События к этому моменту продолжали развиваться своим чередом. Множились тревожные сведения о готовящейся американцами бомбардировке ракетных баз на Кубе. По данным советской разведслужбы, бомбардировки вроде намечены были на 29 или 30 октября. Напряжение среди советского руководства, как и в Белом доме, сильно возросло. Беспокойство усилилось, когда из моей беседы с Р. Кеннеди стало известно, что президент подчеркнуто ждет нашего ответа на следующий день, то есть в воскресенье, 28 октября. Дело явно шло к драматической развязке конфликта.
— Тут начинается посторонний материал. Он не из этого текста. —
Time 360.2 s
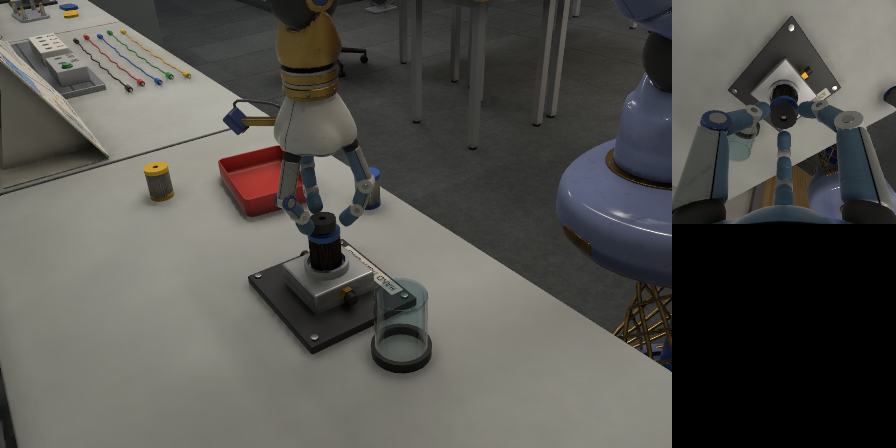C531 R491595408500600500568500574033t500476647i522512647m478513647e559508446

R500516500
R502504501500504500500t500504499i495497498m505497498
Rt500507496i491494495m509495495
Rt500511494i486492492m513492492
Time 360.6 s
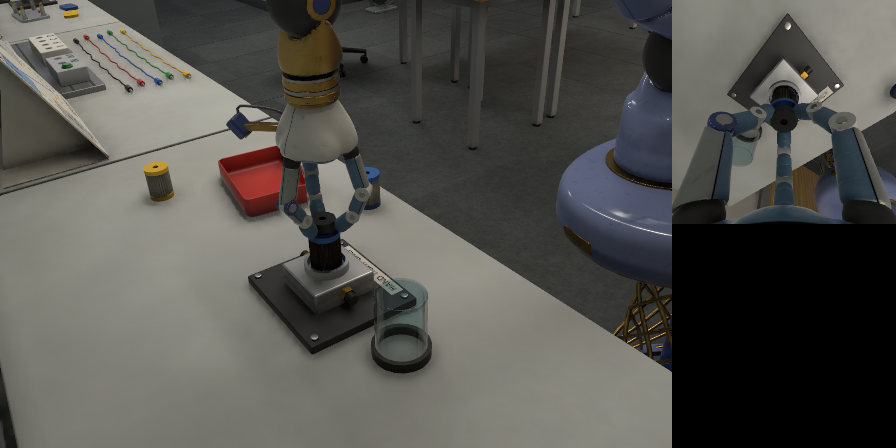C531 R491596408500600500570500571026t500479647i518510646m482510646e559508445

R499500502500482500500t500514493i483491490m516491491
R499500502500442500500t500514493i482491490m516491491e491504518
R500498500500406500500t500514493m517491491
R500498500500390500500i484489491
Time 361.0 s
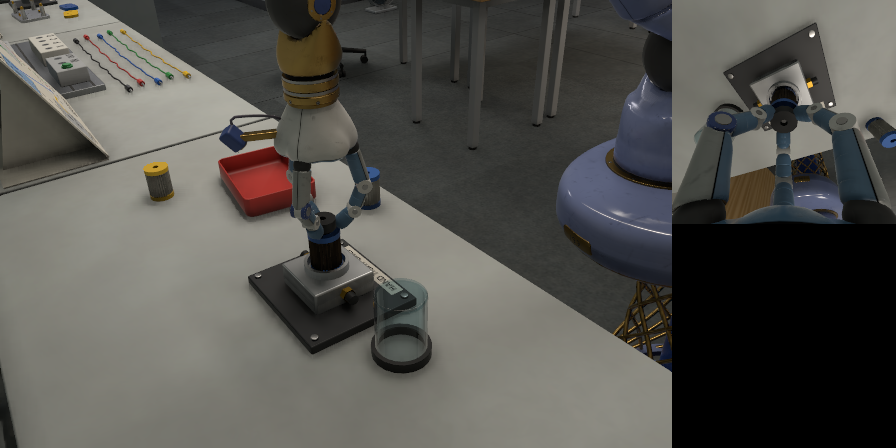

Накал достиг критической точки, когда в политбюро поступила ошибочная информация от военной разведки о том, что президент собирается выступить по телевидению с важным обращением к нации насчет Кубы в 5 часов дня по вашингтонскому времени (в Москве опасались, что это могло быть решение о бомбардировке Кубы).
Именно в этих условиях, как свидетельствует помощник Хрущева О. Трояновский, после лихорадочных дискуссий в советском руководстве в ночь с 27 на 28 октября, а также утром 28 октября было принято окончательное решение: принять предложение Кеннеди, тем более что впервые полученное через меня принципиальное согласие президента на вывоз американских ракет из Турции позволяло «прикрыть» наше отступление на Кубе, или, как сказал сам Хрущев на заседании политбюро, предоставило «достойный выход из конфликта».
В 4 часа дня 28 октября
я получил срочную телеграмму от Громыко: «Немедленно свяжитесь с Р. Кеннеди и скажите ему, что Вы передали Н. С. Хрущеву содержание беседы с ним. Н. С. Хрущев прислал следующий срочный ответ: «Соображения, которые Р. Кеннеди высказал по поручению президента, находят понимание в Москве. Сегодня же по радио будет дан ответ на послание президента от 27 октября, и этот ответ будет самый положительный. Главное, что беспокоит президента – а именно вопрос о демонтаже ракетных баз на Кубе под международным контролем, – не встречает возражений и будет подробно освещен в послании Н. С. Хрущева». Громыко послал свою телеграмму, не дожидаясь даже, пока будет готов полный текст ответного послания Хрущева.Не скрою, получив эту телеграмму, я почувствовал большое облегчение, ибо хорошо понимал, что ожидавшийся ответ Хрущева касался вопроса быть или не быть военному конфликту. Нервное напряжение последних дней как-то сразу спало. Стало ясно, что наиболее критический момент кризиса благополучно пройден. Можно было вздохнуть более спокойно. Я тут же позвонил Р. Кеннеди, и мы условились о немедленной встрече.
Он с большим вниманием выслушал ответ Хрущева. Поблагодарив за сообщение, сказал, что немедленно вернется в Белый дом, чтобы информировать президента «о важном ответе» главы советского правительства. «Это – большое облегчение», – добавил Р. Кеннеди. Эти слова вырвались у него как-то непроизвольно. «Я, – сказал он, – смогу сегодня наконец повидать своих ребят, а то совсем отбился от дома». Впервые за все время кризиса он улыбнулся.
Прощаясь, Р. Кеннеди снова просил держать пока в строгом секрете договоренность о Турции. Я ответил, что в посольстве, кроме меня, никто не знает о вчерашнем разговоре с ним.
Нетрудно догадаться, что ответ Хрущева был встречен с большим облегчением и президентом Кеннеди, и даже наиболее воинственными представителями его ближайшего окружения.
Тем временем в Москве 28 октября текст обещанного обращения Хрущева к Кеннеди был в большой спешке передан по радио и одновременно в американское посольство, чтобы опередить предполагаемое выступление президента (в ответе не было ссылок на турецкие базы).